I'd also suggest that adding nearly-untestable code paths for this
purpose is a fine way to add bugs we'll never catch.

The if-we're-going-to-delay-anyway path in vacuum_delay_point seems
OK to add a touch more overhead to, though.

Alright, for this part at least, seems like it'd be something like the
attached.

Only lightly tested, but does seem to address the specific example which
was brought up on this thread.

Thoughts..?

Thanks,

Stephen

Attachments:

av_exit_pm_death_v1.patchtext/x-diff; charset=us-asciiDownload
diff --git a/src/backend/commands/vacuum.c b/src/backend/commands/vacuum.c
index 98270a1049..c90a4edb98 100644
--- a/src/backend/commands/vacuum.c
+++ b/src/backend/commands/vacuum.c
@@ -2069,9 +2069,11 @@ vacuum_delay_point(void)
 		if (msec > VacuumCostDelay * 4)
 			msec = VacuumCostDelay * 4;
 
-		pgstat_report_wait_start(WAIT_EVENT_VACUUM_DELAY);
-		pg_usleep((long) (msec * 1000));
-		pgstat_report_wait_end();
+		(void) WaitLatch(MyLatch,
+						 WL_LATCH_SET | WL_TIMEOUT | WL_EXIT_ON_PM_DEATH,
+						 msec,
+						 WAIT_EVENT_VACUUM_DELAY);
+		ResetLatch(MyLatch);
 
 		VacuumCostBalance = 0;
 
#14Robert Haas
robertmhaas@gmail.com
In reply to: Alvaro Herrera (#10)
Re: Autovacuum worker doesn't immediately exit on postmaster death

On Thu, Oct 29, 2020 at 5:36 PM Alvaro Herrera <alvherre@alvh.no-ip.org> wrote:

Maybe instead of thinking specifically in terms of vacuum, we could
count buffer accesses (read from kernel) and check the latch once every
1000th such, or something like that.
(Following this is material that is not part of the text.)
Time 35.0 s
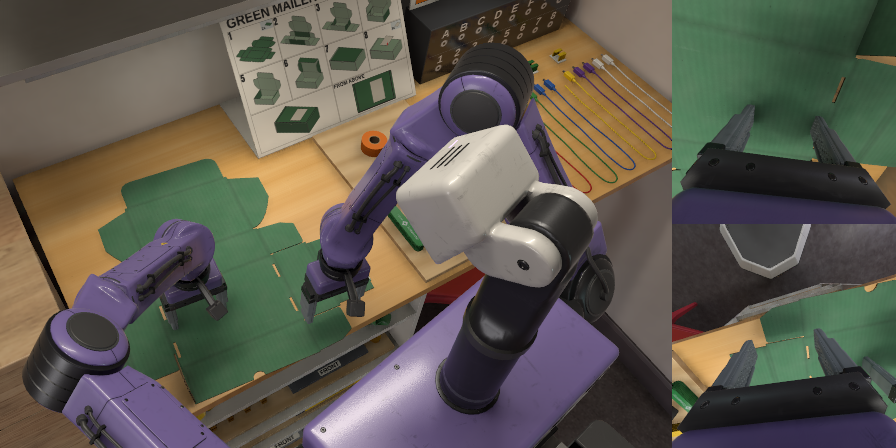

Then a very long query doesn't
have to wait until it's run to completion. The cost is one integer
addition per syscall, which should be bearable.
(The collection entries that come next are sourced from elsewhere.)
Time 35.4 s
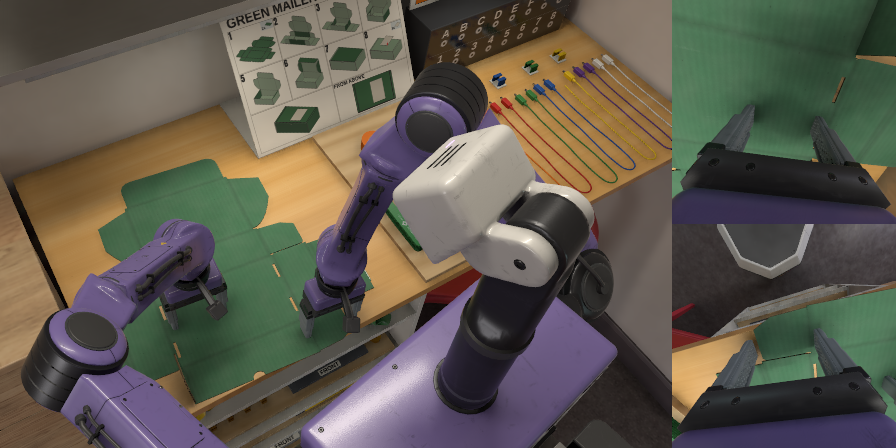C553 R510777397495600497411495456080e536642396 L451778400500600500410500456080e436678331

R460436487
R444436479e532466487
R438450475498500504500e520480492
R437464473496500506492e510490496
Interesting idea. One related case is where everything is fine on the
server side but the client has disconnected and we don't notice that
the socket has changed state until something makes us try to send a
message to the client, which might be a really long time if the
server's doing like a lengthy computation before generating any rows.
It would be really nice if we could find a cheap way to check for both
postmaster death and client disconnect every now and then, like if a
single system call could somehow answer both questions.

--
Robert Haas
EDB: http://www.enterprisedb.com

#15Thomas Munro
thomas.munro@gmail.com
In reply to: Robert Haas (#14)
Re: Autovacuum worker doesn't immediately exit on postmaster death

On Fri, Dec 11, 2020 at 8:34 AM Robert Haas <robertmhaas@gmail.com> wrote:

On Thu, Oct 29, 2020 at 5:36 PM Alvaro Herrera <alvherre@alvh.no-ip.org> wrote:

Maybe instead of thinking specifically in terms of vacuum, we could
count buffer accesses (read from kernel) and check the latch once every
1000th such, or something like that. Then a very long query doesn't
have to wait until it's run to completion. The cost is one integer
addition per syscall, which should be bearable.
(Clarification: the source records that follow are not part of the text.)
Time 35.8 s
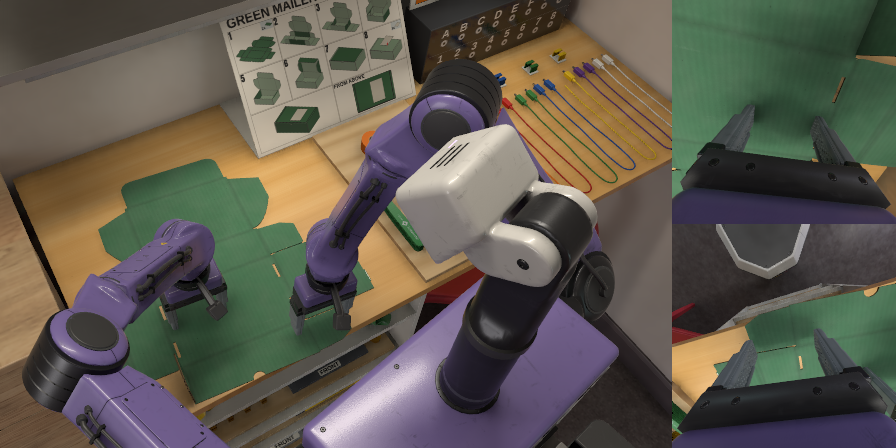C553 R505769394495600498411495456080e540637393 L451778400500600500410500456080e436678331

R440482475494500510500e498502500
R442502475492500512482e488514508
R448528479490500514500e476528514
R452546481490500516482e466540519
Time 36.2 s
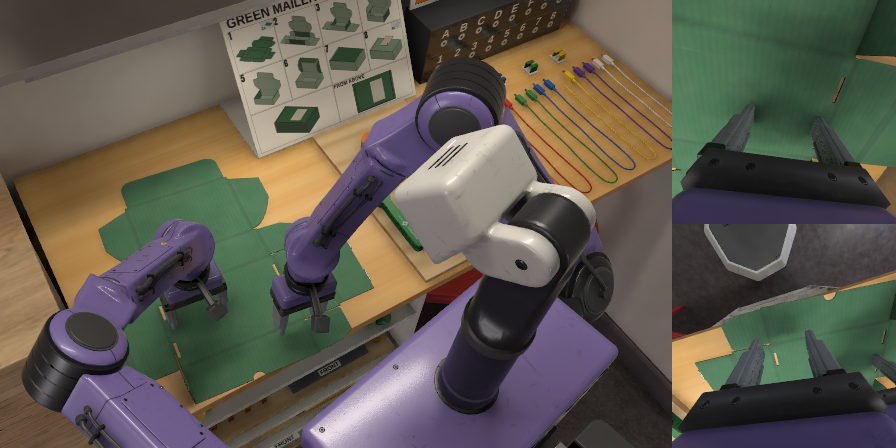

Interesting idea. One related case is where everything is fine on the
server side but the client has disconnected and we don't notice that
the socket has changed state until something makes us try to send a
message to the client, which might be a really long time if the
server's doing like a lengthy computation before generating any rows.
It would be really nice if we could find a cheap way to check for both
postmaster death and client disconnect every now and then, like if a
single system call could somehow answer both questions.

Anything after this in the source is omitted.